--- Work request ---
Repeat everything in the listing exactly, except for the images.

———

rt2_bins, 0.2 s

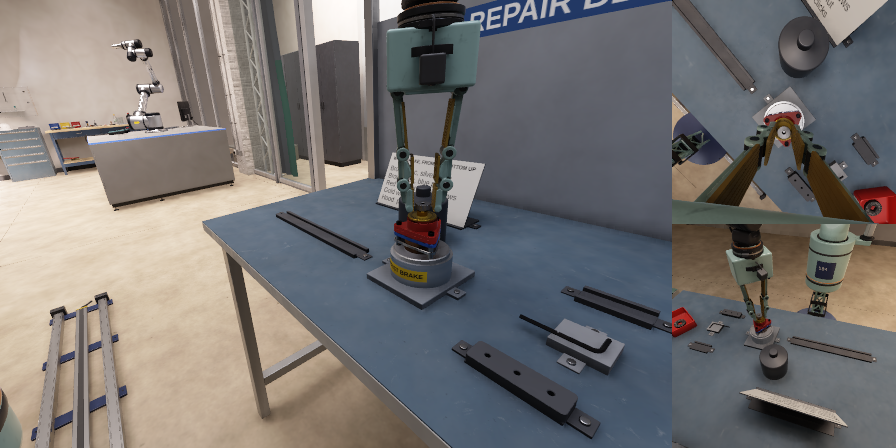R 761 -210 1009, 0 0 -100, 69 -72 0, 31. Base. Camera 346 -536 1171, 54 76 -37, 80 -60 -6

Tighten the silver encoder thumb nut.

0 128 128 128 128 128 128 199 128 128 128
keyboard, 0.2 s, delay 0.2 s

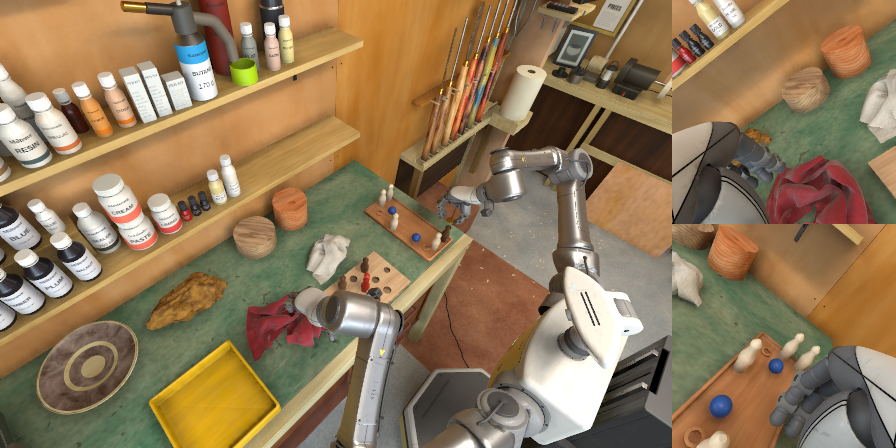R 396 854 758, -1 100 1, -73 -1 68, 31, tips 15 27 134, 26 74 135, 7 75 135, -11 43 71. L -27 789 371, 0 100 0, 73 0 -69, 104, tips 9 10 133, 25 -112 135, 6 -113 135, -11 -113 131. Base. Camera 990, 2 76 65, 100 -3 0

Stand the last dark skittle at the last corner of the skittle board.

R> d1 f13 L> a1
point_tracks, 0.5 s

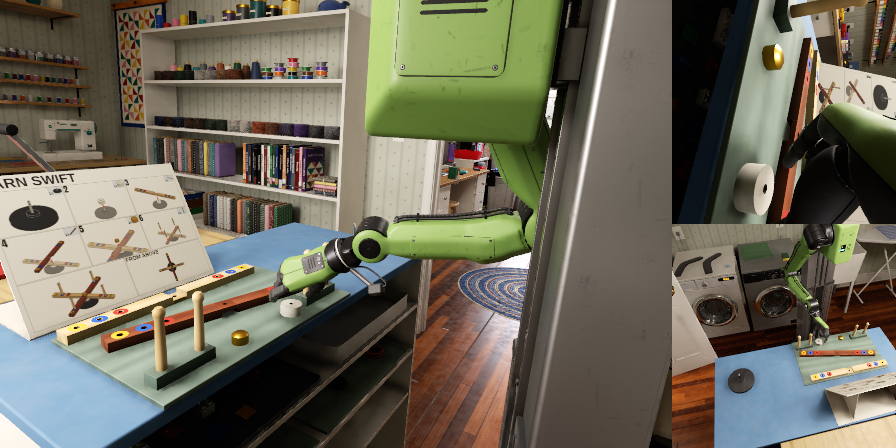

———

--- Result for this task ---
rt2_bins, 0.2 s

R 761 -210 1009, 0 0 -100, 69 -72 0, 31. Base. Camera 346 -536 1171, 54 76 -37, 80 -60 -6

Tighten the silver encoder thumb nut.

0 128 128 128 128 128 128 199 128 128 128
keyboard, 0.2 s, delay 0.2 s

R 396 854 758, -1 100 1, -73 -1 68, 31, tips 15 27 134, 26 74 135, 7 75 135, -11 43 71. L -27 789 371, 0 100 0, 73 0 -69, 104, tips 9 10 133, 25 -112 135, 6 -113 135, -11 -113 131. Base. Camera 990, 2 76 65, 100 -3 0

Stand the last dark skittle at the last corner of the skittle board.

R> d1 f13 L> a1
point_tracks, 0.5 s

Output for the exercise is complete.